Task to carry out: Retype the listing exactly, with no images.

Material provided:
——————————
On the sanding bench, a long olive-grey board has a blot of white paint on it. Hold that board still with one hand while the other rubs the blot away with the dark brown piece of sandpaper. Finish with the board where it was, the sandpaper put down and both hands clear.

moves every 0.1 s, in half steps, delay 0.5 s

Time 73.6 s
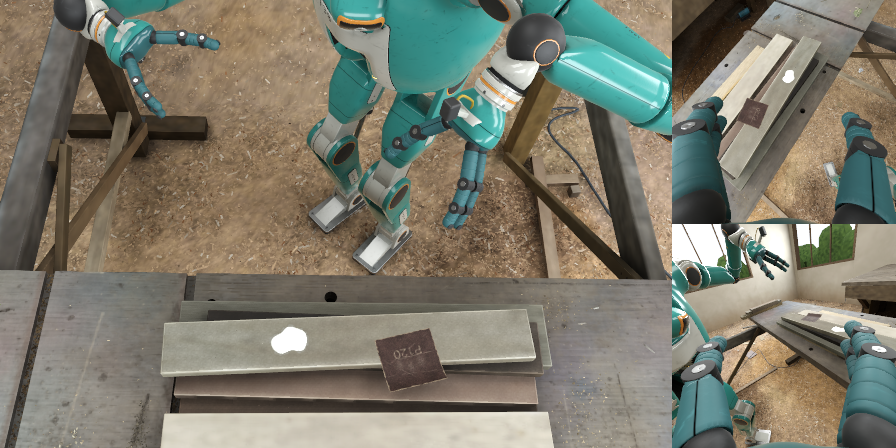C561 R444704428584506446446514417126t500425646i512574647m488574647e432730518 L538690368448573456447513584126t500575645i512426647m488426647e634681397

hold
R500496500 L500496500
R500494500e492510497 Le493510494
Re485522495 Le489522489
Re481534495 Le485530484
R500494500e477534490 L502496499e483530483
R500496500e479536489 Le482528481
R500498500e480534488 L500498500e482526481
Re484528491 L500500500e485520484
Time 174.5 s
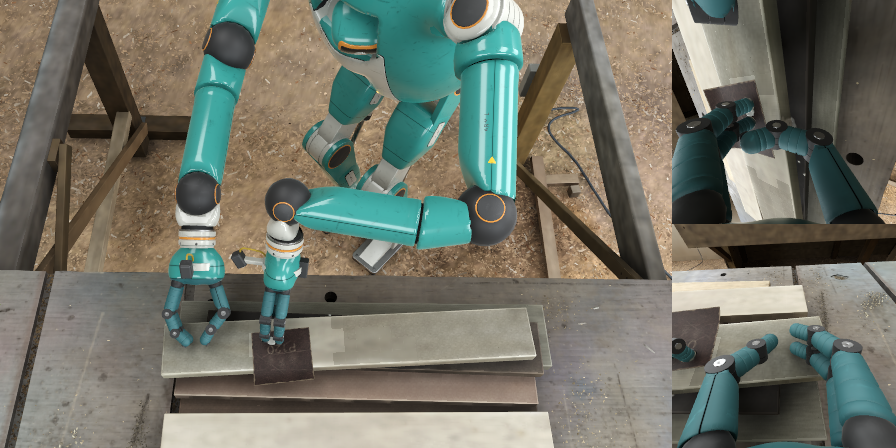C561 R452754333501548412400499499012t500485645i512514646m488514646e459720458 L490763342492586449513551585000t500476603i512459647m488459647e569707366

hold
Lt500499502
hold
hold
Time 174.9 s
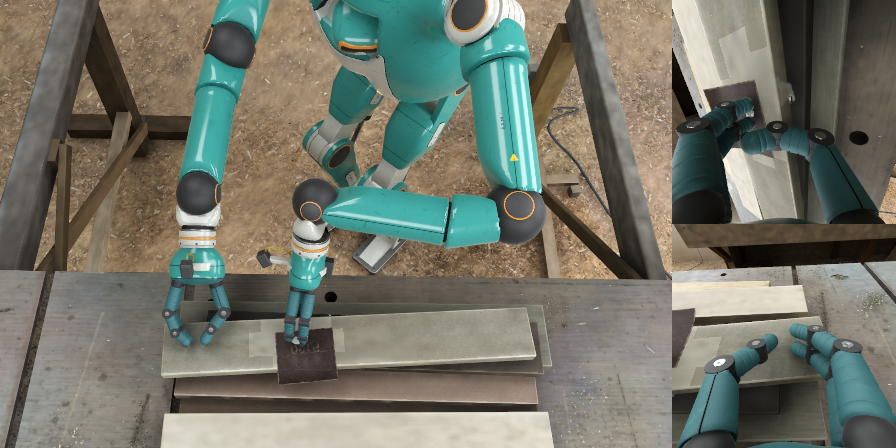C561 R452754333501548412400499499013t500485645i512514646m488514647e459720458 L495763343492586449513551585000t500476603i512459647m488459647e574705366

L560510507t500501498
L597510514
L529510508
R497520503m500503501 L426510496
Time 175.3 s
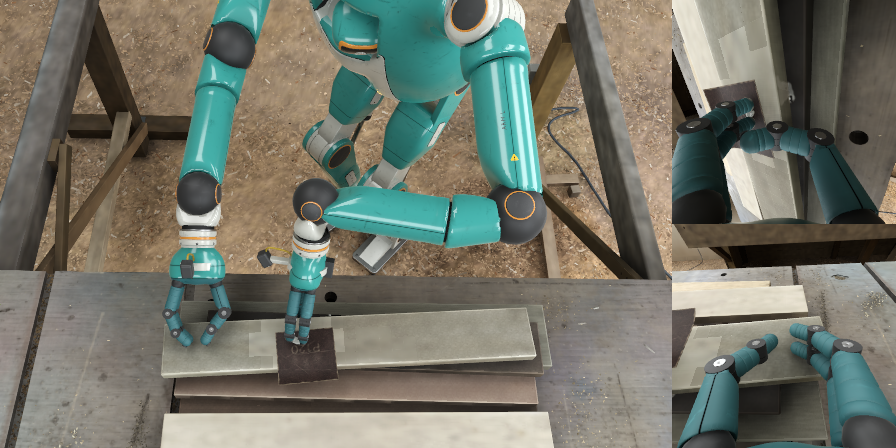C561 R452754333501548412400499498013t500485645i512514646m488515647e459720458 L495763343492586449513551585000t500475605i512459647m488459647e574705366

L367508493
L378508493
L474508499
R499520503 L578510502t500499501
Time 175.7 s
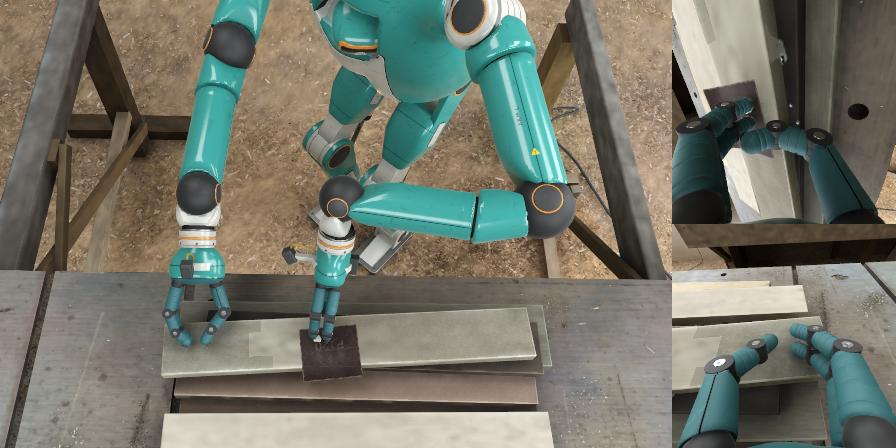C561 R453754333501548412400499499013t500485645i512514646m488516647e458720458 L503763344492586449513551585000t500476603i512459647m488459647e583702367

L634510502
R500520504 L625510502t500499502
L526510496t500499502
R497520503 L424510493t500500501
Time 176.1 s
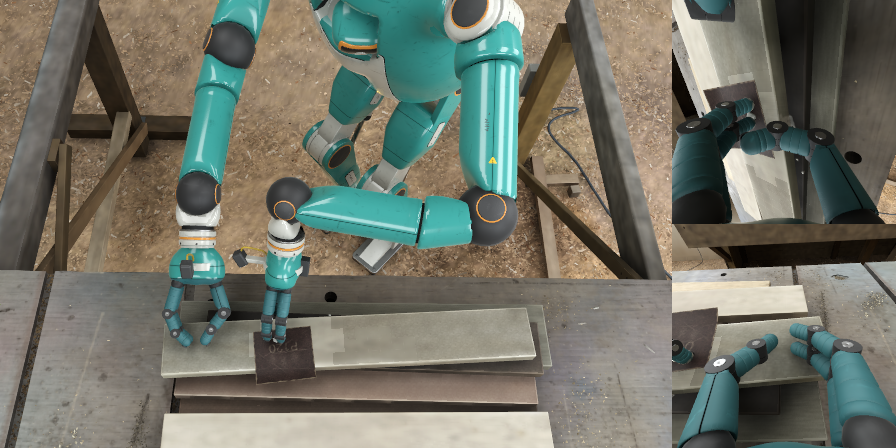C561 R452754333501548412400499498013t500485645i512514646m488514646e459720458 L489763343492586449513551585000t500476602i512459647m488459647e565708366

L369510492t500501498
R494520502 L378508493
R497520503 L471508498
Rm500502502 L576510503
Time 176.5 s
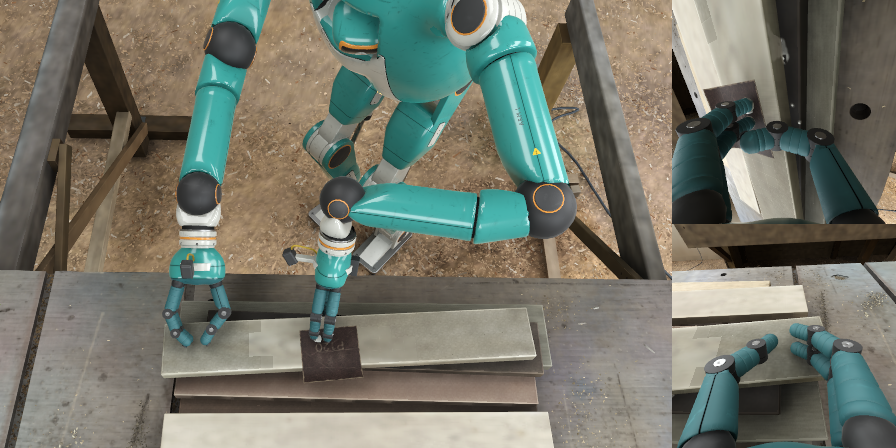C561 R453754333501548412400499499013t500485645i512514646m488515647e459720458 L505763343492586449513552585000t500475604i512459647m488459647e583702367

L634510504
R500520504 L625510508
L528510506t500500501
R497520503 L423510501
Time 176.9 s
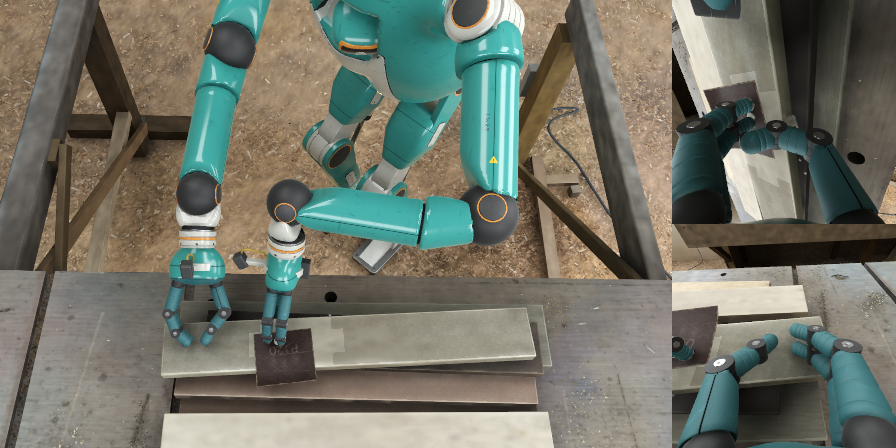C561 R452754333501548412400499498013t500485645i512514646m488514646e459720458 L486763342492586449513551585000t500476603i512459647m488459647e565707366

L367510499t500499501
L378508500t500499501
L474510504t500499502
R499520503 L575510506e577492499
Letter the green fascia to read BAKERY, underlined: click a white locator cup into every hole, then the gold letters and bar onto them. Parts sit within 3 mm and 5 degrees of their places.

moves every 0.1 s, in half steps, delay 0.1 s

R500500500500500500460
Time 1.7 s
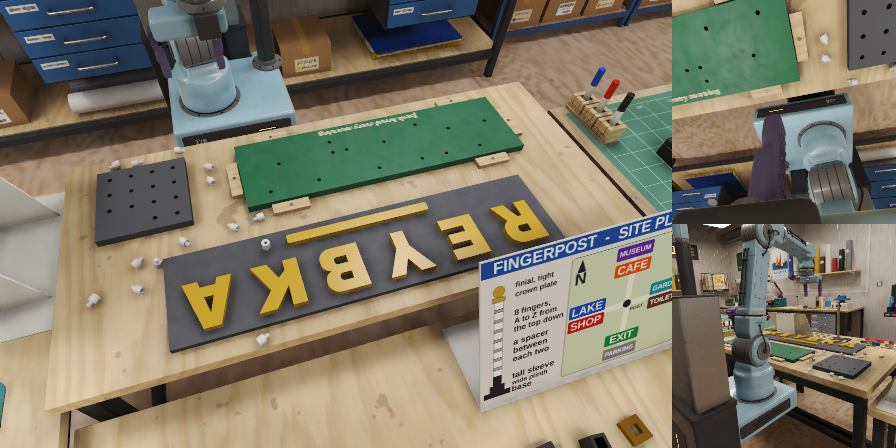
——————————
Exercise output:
On the sanding bench, a long olive-grey board has a blot of white paint on it. Hold that board still with one hand while the other rubs the blot away with the dark brown piece of sandpaper. Finish with the board where it was, the sandpaper put down and both hands clear.

moves every 0.1 s, in half steps, delay 0.5 s

Time 73.6 s
C561 R444704428584506446446514417126t500425646i512574647m488574647e432730518 L538690368448573456447513584126t500575645i512426647m488426647e634681397

hold
R500496500 L500496500
R500494500e492510497 Le493510494
Re485522495 Le489522489
Re481534495 Le485530484
R500494500e477534490 L502496499e483530483
R500496500e479536489 Le482528481
R500498500e480534488 L500498500e482526481
Re484528491 L500500500e485520484
Time 174.5 s
C561 R452754333501548412400499499012t500485645i512514646m488514646e459720458 L490763342492586449513551585000t500476603i512459647m488459647e569707366

hold
Lt500499502
hold
hold
Time 174.9 s
C561 R452754333501548412400499499013t500485645i512514646m488514647e459720458 L495763343492586449513551585000t500476603i512459647m488459647e574705366

L560510507t500501498
L597510514
L529510508
R497520503m500503501 L426510496
Time 175.3 s
C561 R452754333501548412400499498013t500485645i512514646m488515647e459720458 L495763343492586449513551585000t500475605i512459647m488459647e574705366

L367508493
L378508493
L474508499
R499520503 L578510502t500499501
Time 175.7 s
C561 R453754333501548412400499499013t500485645i512514646m488516647e458720458 L503763344492586449513551585000t500476603i512459647m488459647e583702367

L634510502
R500520504 L625510502t500499502
L526510496t500499502
R497520503 L424510493t500500501
Time 176.1 s
C561 R452754333501548412400499498013t500485645i512514646m488514646e459720458 L489763343492586449513551585000t500476602i512459647m488459647e565708366

L369510492t500501498
R494520502 L378508493
R497520503 L471508498
Rm500502502 L576510503
Time 176.5 s
C561 R453754333501548412400499499013t500485645i512514646m488515647e459720458 L505763343492586449513552585000t500475604i512459647m488459647e583702367

L634510504
R500520504 L625510508
L528510506t500500501
R497520503 L423510501
Time 176.9 s
C561 R452754333501548412400499498013t500485645i512514646m488514646e459720458 L486763342492586449513551585000t500476603i512459647m488459647e565707366

L367510499t500499501
L378508500t500499501
L474510504t500499502
R499520503 L575510506e577492499
Letter the green fascia to read BAKERY, underlined: click a white locator cup into every hole, then the gold letters and bar onto them. Parts sit within 3 mm and 5 degrees of their places.

moves every 0.1 s, in half steps, delay 0.1 s

R500500500500500500460
Time 1.7 s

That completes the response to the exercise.